Interpretation: The new Column is added to the data set which will help to categorise the users according to their screen time. The users who have screen time less than or equal to 2 hours are categorised as light users and who have screen time more than 6 hours are Heavy users. And the others are moderate ones.
data <- data %>%
mutate(Total_Mobile_Interaction = screen_time + call_duration + data_usage)
summary(data$Total_Mobile_Interaction)
## Min. 1st Qu. Median Mean 3rd Qu. Max.
## 1.579 97.653 170.450 171.027 243.048 339.541
Interpretation: A new column named total interaction is appended which will represent the whole interaction of the user with the mobile phone is terms of screen time, call duration and data usage.
avg_screen_time <- data %>%
group_by(Location) %>%
summarise(avg_screen_time = mean(screen_time, na.rm = TRUE))
ggplot(avg_screen_time, aes(x = avg_screen_time, y = Location, fill = Location)) +
geom_bar(stat = "identity") +
labs(title = "Average Screen Time by Location", x = "Average Screen Time (Hours)", y = "Location") +
theme_minimal()
Interpretation:
-> Pune has the highest average screen time, followed closely by Mumbai and Lucknow.
-> Ahmedabad and Bangalore show slightly lower screen times compared to others, but the overall difference among all cities is very small.
-> All locations have average screen times between 6 and 7 hours, indicating similar behavior across cities.

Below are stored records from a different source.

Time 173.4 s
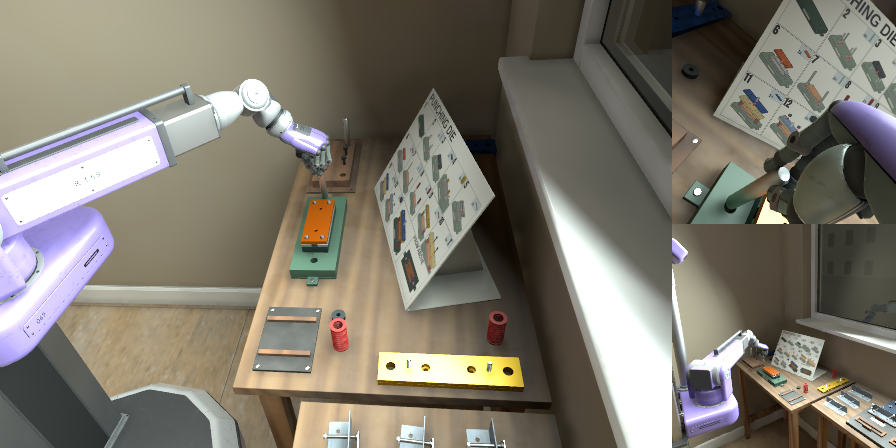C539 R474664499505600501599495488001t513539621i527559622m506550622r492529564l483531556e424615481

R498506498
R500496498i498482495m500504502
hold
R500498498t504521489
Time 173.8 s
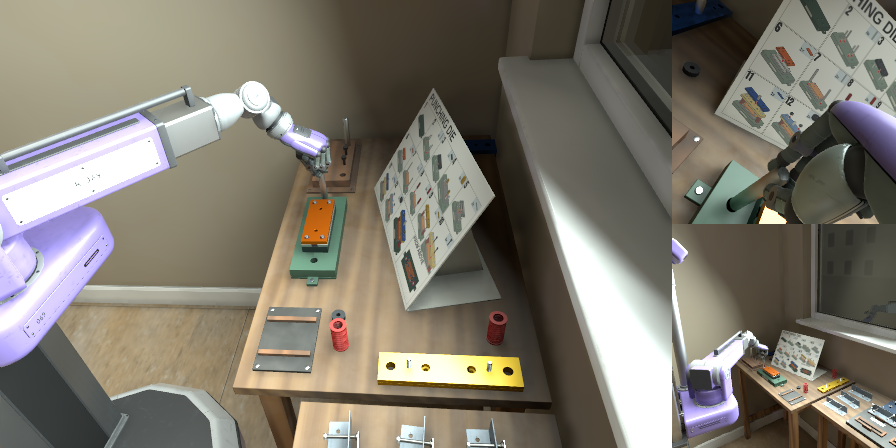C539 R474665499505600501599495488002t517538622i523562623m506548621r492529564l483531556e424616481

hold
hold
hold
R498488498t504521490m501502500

data$Age_Group <- cut(data$Age, breaks = c(15, 25, 35, 45, 55, Inf), labels = c("15-25", "26-35", "36-45", "46-55", "55+"), right = FALSE)
age_summary <- data %>%
group_by(Age_Group) %>%
summarise(count = n()) %>%
mutate(percentage = count / sum(count) * 100, label = paste0(Age_Group, "\n", round(percentage, 1), "%"))
ggplot(age_summary, aes(x = "", y = count, fill = Age_Group)) +
geom_col(width = 1, color = "white") +
coord_polar(theta = "y") +
geom_text(aes(label = label), position = position_stack(vjust = 0.5), size = 4, color = "white") +
labs(title = "User Distribution by Age Group", fill = "Age Group") +
theme_void()
Interpretation:
-> The 46-55 age group forms the largest segment at 22.2%.
-> Age groups 15-25, 26-35, and 36-45 each contribute around 21%.
-> The 55+ age group has the smallest share at 13.2%.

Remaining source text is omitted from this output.